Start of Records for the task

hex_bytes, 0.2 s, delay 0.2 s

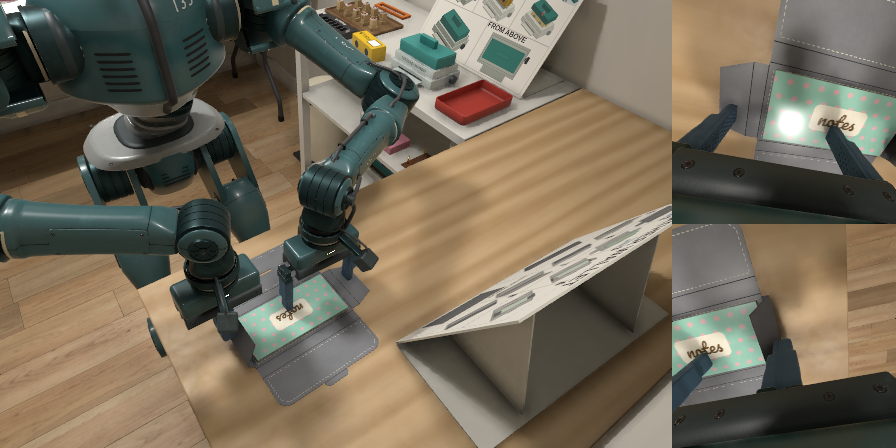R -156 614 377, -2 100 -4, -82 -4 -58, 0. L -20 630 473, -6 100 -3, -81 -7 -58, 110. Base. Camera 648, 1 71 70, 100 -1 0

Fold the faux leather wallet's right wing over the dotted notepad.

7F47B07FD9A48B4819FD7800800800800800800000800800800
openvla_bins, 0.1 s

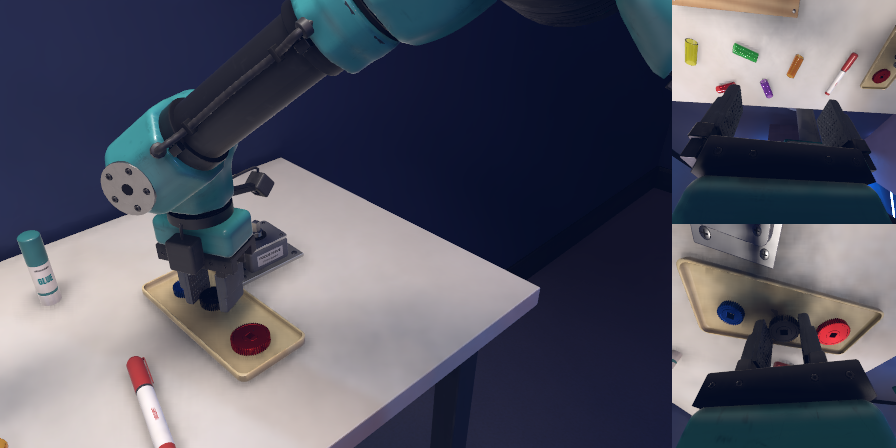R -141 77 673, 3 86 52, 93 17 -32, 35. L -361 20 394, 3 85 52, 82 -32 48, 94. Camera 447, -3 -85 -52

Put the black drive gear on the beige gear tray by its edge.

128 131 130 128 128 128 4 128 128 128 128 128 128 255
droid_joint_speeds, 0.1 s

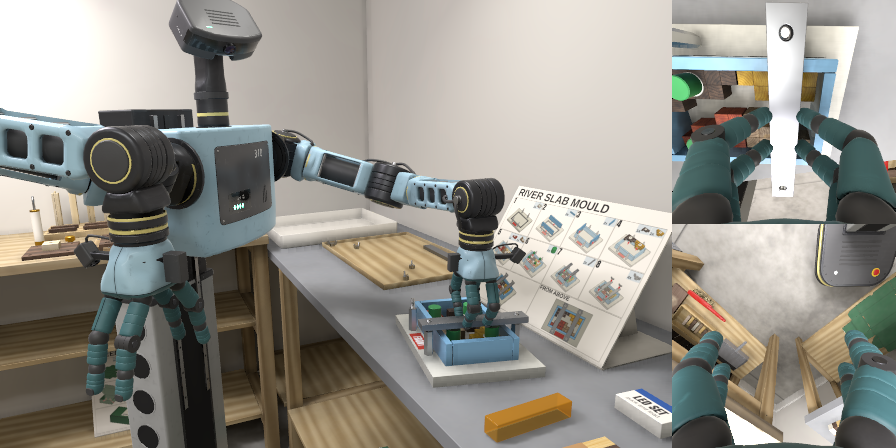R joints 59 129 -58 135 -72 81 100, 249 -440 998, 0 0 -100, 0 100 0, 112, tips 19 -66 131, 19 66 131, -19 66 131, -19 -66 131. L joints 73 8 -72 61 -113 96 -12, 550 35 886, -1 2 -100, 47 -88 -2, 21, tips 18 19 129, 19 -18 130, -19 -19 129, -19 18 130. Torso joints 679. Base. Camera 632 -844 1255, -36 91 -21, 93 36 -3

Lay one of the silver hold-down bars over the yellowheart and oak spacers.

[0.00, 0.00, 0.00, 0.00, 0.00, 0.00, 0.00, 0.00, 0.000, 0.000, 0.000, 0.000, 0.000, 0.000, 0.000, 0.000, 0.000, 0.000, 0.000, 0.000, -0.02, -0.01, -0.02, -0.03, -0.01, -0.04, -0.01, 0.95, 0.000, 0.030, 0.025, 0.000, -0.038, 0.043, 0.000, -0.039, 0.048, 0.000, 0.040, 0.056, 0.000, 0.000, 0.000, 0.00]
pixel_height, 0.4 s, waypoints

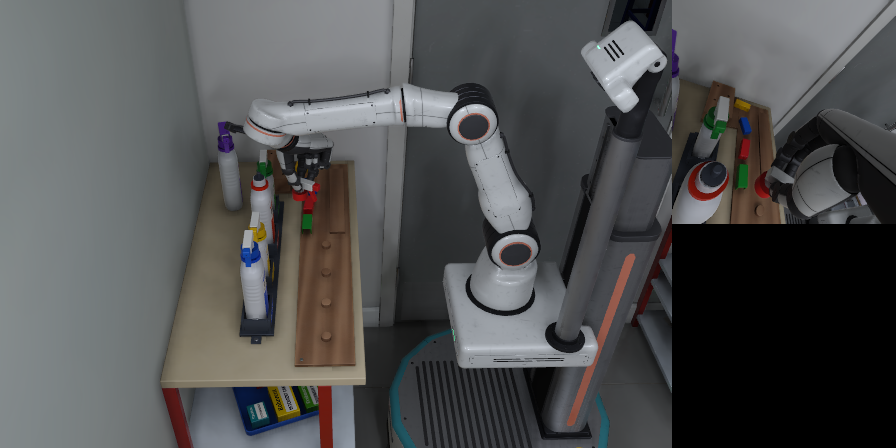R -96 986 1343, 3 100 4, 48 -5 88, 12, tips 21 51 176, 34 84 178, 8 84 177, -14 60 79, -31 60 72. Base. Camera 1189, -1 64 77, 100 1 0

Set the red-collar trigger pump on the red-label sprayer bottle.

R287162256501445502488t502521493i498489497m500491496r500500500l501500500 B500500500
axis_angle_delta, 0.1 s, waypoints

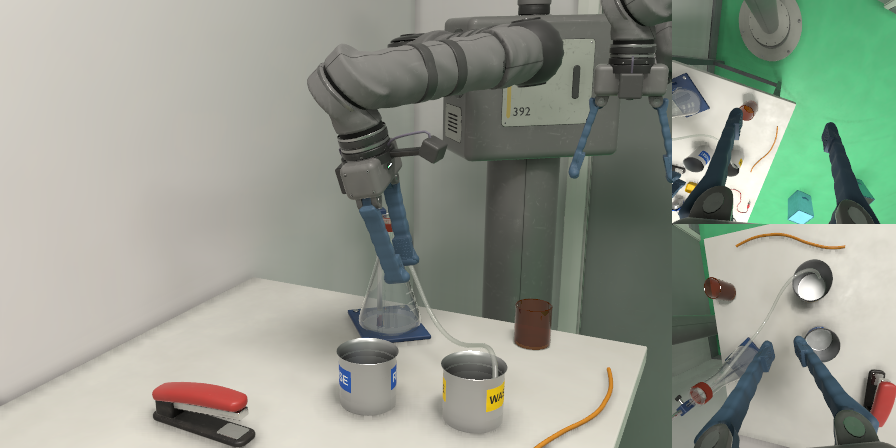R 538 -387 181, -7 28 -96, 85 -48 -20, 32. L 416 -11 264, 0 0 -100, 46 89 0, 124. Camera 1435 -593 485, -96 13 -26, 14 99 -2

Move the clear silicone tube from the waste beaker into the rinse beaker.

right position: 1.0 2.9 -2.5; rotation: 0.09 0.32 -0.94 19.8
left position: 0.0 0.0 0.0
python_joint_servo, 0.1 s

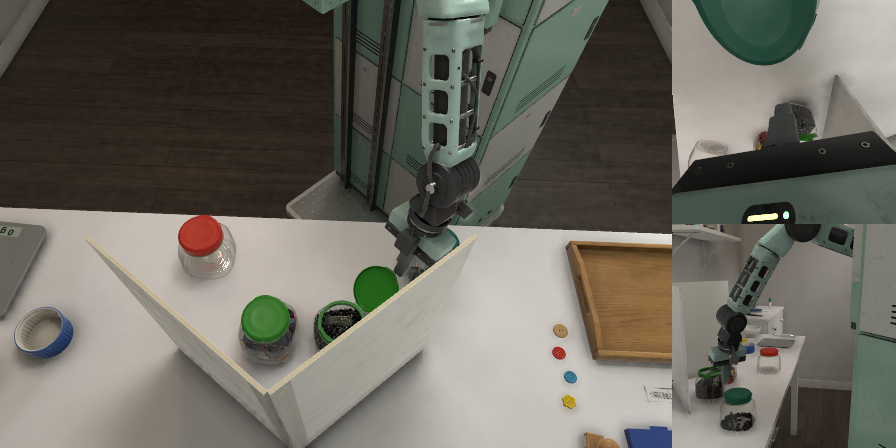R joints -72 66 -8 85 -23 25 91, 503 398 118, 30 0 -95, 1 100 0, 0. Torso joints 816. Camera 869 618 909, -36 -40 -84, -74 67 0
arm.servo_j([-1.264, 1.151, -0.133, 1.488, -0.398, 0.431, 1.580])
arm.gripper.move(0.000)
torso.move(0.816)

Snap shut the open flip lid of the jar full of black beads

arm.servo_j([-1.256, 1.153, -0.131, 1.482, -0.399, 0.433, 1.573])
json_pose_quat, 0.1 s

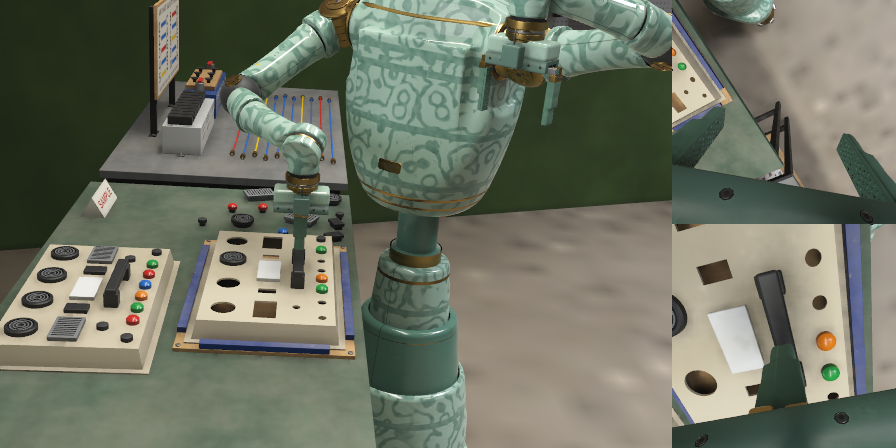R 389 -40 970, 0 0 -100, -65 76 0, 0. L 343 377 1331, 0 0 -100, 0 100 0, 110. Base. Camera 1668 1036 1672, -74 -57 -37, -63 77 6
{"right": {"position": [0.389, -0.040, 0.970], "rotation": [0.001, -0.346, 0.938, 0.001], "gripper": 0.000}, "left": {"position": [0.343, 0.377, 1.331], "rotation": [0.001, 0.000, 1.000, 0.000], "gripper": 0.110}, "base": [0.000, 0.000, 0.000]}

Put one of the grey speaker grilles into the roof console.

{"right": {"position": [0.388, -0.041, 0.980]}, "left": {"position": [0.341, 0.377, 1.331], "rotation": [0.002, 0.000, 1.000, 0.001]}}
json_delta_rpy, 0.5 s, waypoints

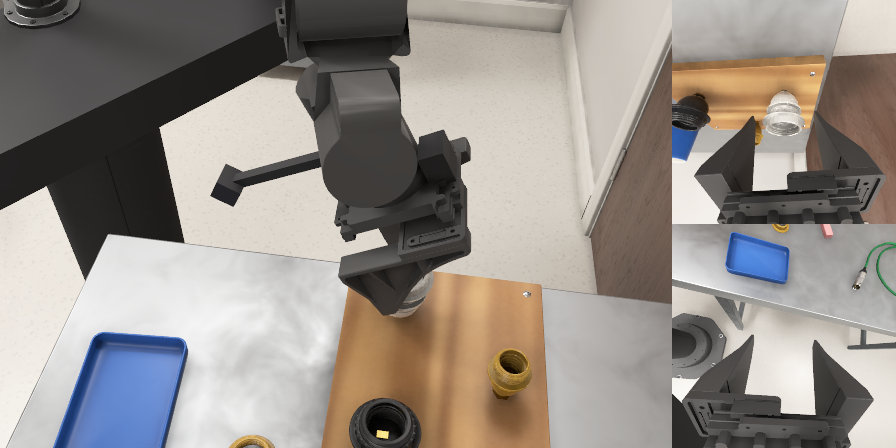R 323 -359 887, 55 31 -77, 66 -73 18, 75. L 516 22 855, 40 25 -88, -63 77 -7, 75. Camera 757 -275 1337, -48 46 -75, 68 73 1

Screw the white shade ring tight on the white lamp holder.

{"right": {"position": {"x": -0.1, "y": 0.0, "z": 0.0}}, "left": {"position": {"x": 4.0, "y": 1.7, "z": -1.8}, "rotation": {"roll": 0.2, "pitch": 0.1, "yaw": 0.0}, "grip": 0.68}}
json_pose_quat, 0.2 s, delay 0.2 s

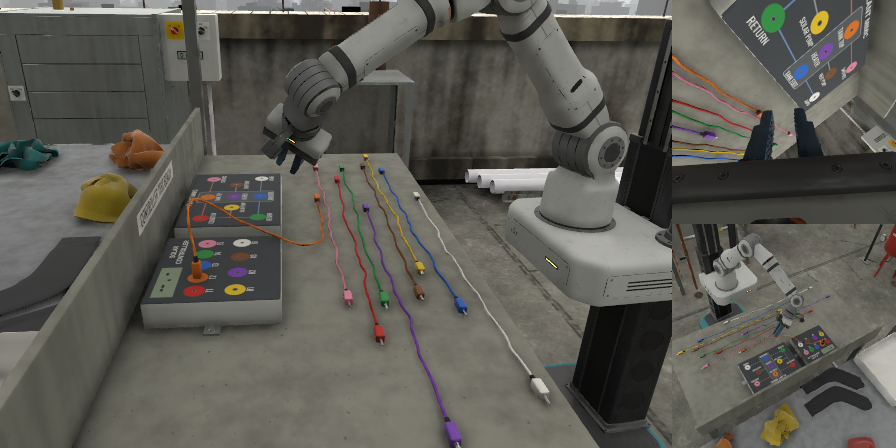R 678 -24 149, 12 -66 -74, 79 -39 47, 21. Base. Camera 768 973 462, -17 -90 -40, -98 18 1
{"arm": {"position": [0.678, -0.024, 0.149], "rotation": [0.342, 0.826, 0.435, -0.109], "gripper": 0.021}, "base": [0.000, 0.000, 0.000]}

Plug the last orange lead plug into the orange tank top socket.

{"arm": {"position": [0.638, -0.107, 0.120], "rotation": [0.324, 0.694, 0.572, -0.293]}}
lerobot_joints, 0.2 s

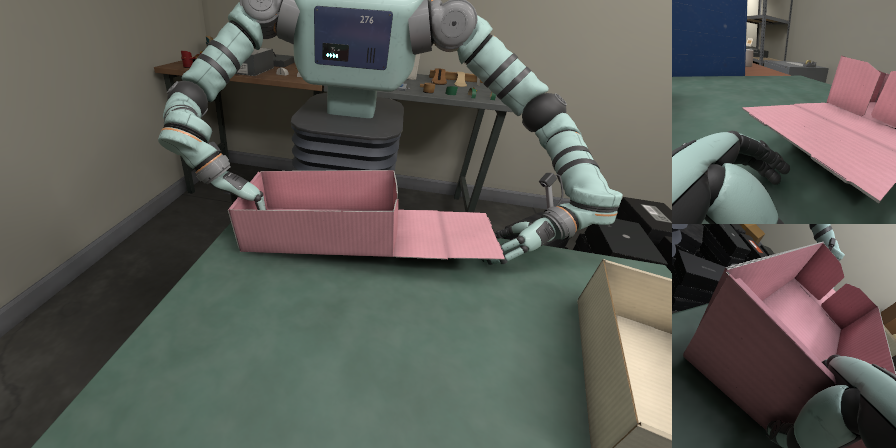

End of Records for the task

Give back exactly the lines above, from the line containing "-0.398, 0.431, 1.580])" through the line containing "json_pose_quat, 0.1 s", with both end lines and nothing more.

arm.servo_j([-1.264, 1.151, -0.133, 1.488, -0.398, 0.431, 1.580])
arm.gripper.move(0.000)
torso.move(0.816)

Snap shut the open flip lid of the jar full of black beads

arm.servo_j([-1.256, 1.153, -0.131, 1.482, -0.399, 0.433, 1.573])
json_pose_quat, 0.1 s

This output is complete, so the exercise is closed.